Ao invés de focar nos setores essenciais com efetividade e maior eficiência, o Estado brasileiro tende ao gigantismo e à interferência em todos os setores da vida nacional. Nas palavras de Margaret Thatcher, “precisa-se de um Estado pequeno e forte, e o que me parece é o que vocês têm no Brasil é exatamente o inverso, ou seja, um Estado grande e fraco”. E isso abre brechas que explicam nosso subdesenvolvimento: é nesse gigantismo que corporações se agarram a benefícios e tratamentos “diferenciados” que são pagos pelo resto da sociedade.

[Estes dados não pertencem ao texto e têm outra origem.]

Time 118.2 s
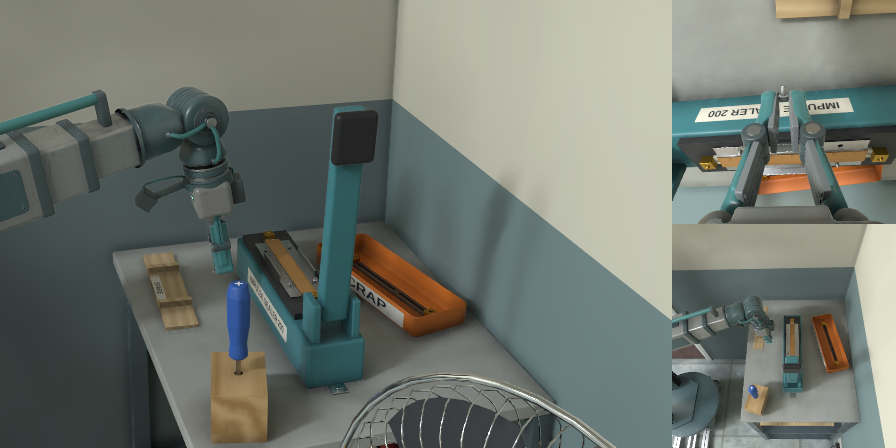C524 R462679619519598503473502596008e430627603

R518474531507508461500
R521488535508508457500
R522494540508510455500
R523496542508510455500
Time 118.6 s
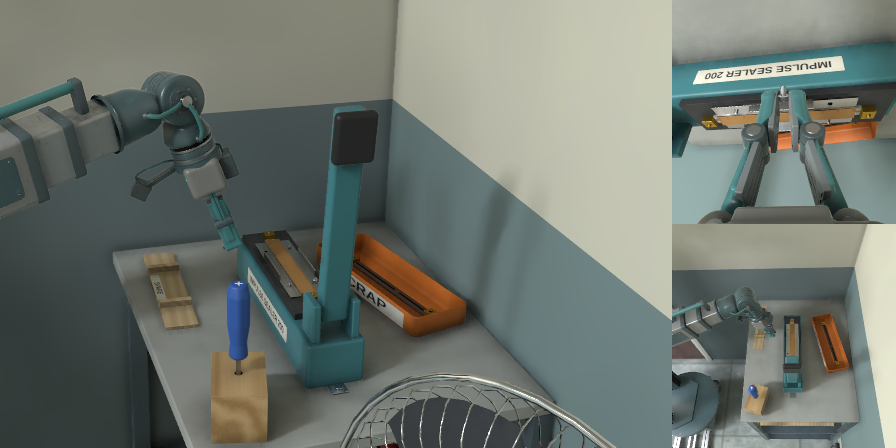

É assim que a produtividade geral do País, pouco a pouco, vai se esfarelando. Uma década perdida não se faz com azar, mas sim com péssimas instituições.

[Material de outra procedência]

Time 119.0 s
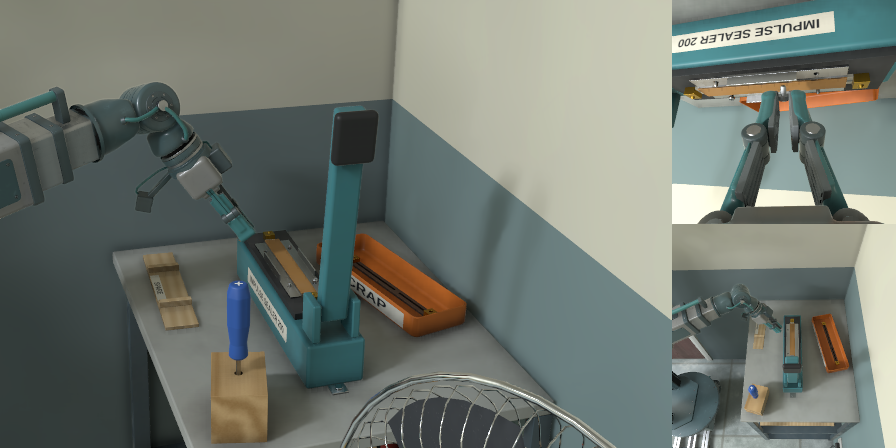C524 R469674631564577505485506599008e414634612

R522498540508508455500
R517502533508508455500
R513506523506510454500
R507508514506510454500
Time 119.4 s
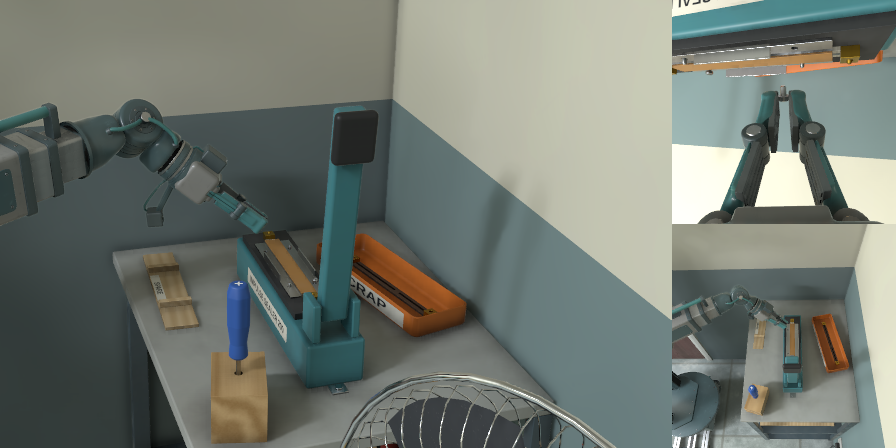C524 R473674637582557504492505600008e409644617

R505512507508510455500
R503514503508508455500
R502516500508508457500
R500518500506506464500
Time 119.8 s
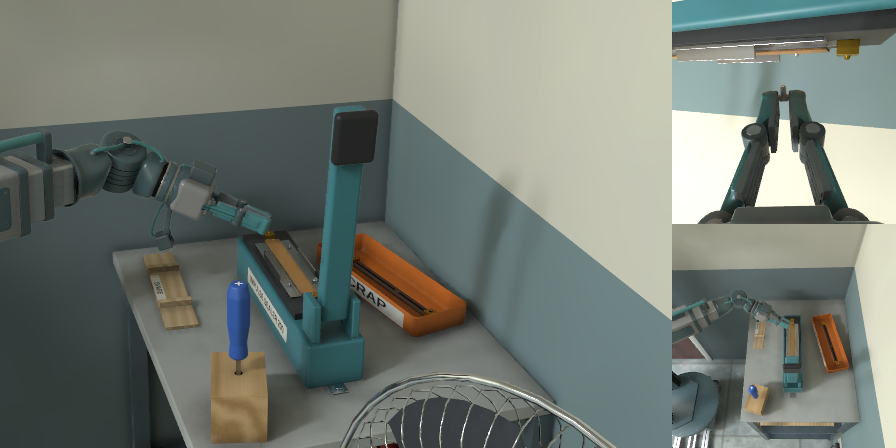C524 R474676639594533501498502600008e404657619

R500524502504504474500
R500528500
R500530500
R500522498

A crise da Nova Matriz Econômica de Dilma Rousseff, por exemplo, mostrou como empresas estatais são facilmente capturadas pelo Poder Político e servem a propósitos eleitoreiros, como a Petrobrás e a Eletrobrás foram. Já a falta de autonomia do Banco Central, à época, permitiu o mesmo fenômeno com a taxa básica de juros: canetadas fiscalmente irresponsáveis, mas com ótimos dividendos políticos. Já a greve dos caminhoneiros remonta a uma história de alguns anos antes: as linhas de crédito subsidiadas (leia-se: “pagas pelo resto da sociedade”) para comprar caminhões e que, em 2018, iriam culminar num aumento artificial do número de caminhoneiros para o tanto de demanda por carga, o que derrubou o frete pela lei de oferta e demanda. E, a cada dia que as reformas econômicas atrasam, mais um dia de corporativismo, privilégios e ineficiência triunfam no Brasil. O resultado da pandemia foi juntar todos esses fatores e estressar os cenários.

Não existe receita simples, rápida ou mágica. Os voos de galinha continuarão ser constantes na história do Brasil enquanto nossas instituições favorecerem os favores políticos em detrimento da concorrência; enquanto favorecerem a proteção de corporações do Estado em detrimento do cidadão pagador de impostos; enquanto favorecerem desembargadores com “auxílio iPhone” em detrimento do aluno da rede pública de educação sem acesso à Internet para assistir aulas. Essa será só mais uma década perdida – dentre as tantas que ainda podem vir – se não remodelarmos nossas instituições.